Minggu, 12 Agustus 2018

Dampak Bullying Serius Pada Kesehatan Saat Dewasa

Dampak Serius Bullying Pada Kesehatan Saat Anak Dewasa

Oleh Ajeng Quamila

(Source: https://googleweblight.com/i?u=https://hellosehat.com/hidup-sehat/psikologi/dampak-bullying-pada-kesehatan-mental-dan-fisik-anak/&hl=id-ID #only_repost)

Informasi kesehatan ini sudah direview dan diedit oleh: Hello Sehat Medical Review Team.

Dikutip dari Kompas, berdasarkan data Komisi Perlindungan Anak Indonesia (KPAI), jumlah laporan anak yang menjadi korban kekerasan di sekolah sepanjang tahun 2015 mencapai 147 kasus, dengan total di tahun 2014 sebanyak 159 kasus.

Suka atau tidak, bullying masih menjadi norma budaya di hampir setiap sekolah di Indonesia.

Bullying adalah bentuk intimidasi atau penindasan dari satu individu atau kelompok yang lebih kuat. Bullying berbeda dengan konflik atau pertengkaran pada umumnya, karena dilihat dari tingkat pengulangan dan adanya kekuatan yang tidak seimbang antar kedua belah pihak yang terlibat. Dalam bullying, ada niat untuk menyebabkan rasa sakit dan ketidaknyamanan bagi korban, secara fisik maupun emosional.

Cakupan aksi penindasan sangat luas, mulai dari menendang, menampar, tawuran, menjambak, memukul, membentak, meneriaki, memaki, menghina, mempermalukan, menolak, mencela, merendahkan, menghujat, mencibir, mengisolasi, hingga tindakan yang bernada pelecehan seksual.
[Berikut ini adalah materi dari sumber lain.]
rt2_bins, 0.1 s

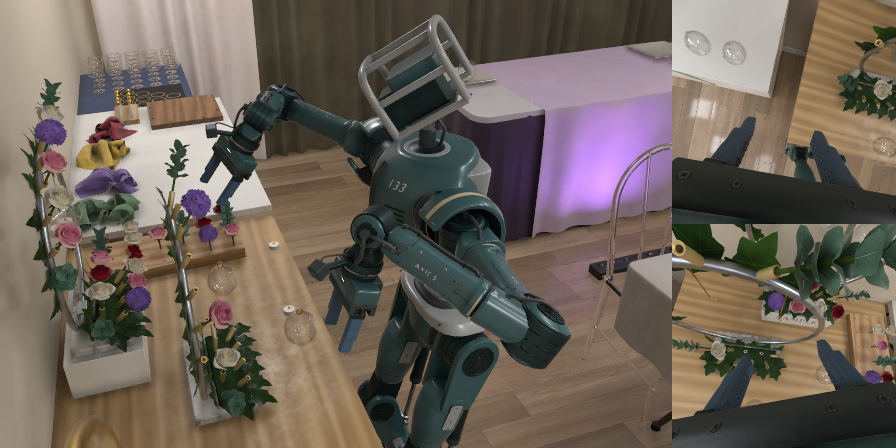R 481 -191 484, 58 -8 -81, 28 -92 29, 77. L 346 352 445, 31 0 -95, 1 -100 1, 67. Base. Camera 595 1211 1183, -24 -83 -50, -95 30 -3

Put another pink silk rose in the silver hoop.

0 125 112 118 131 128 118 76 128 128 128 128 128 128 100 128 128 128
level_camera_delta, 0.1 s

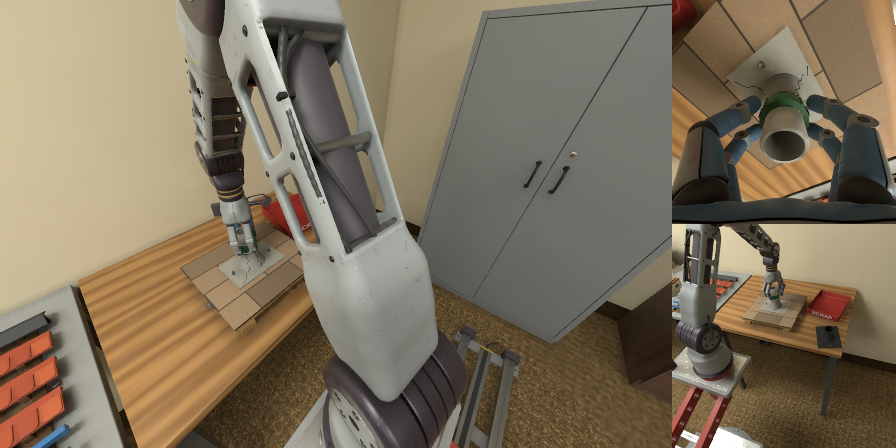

Gangguan kesehatan jangka panjang yang terjadi pada korban

Seolah dipukuli, diejek, dan diremehkan tidak cukup, beberapa anak korban bully membayar harga pelecehan konstan dengan kesehatan mereka. Ketika seseorang merasa stres dengan ancaman konstan dari bullying, respon “fight or flight” mereka akan bekerja. Ketika ini terjadi, otot-otot menegang, jantung berdebar kencang, dan tubuh melepaskan adrenalin dan kortisol. Seiring waktu, reaksi ini dapat melemahkan sistem kekebalan tubuh dan menyebabkan berbagai masalah kesehatan.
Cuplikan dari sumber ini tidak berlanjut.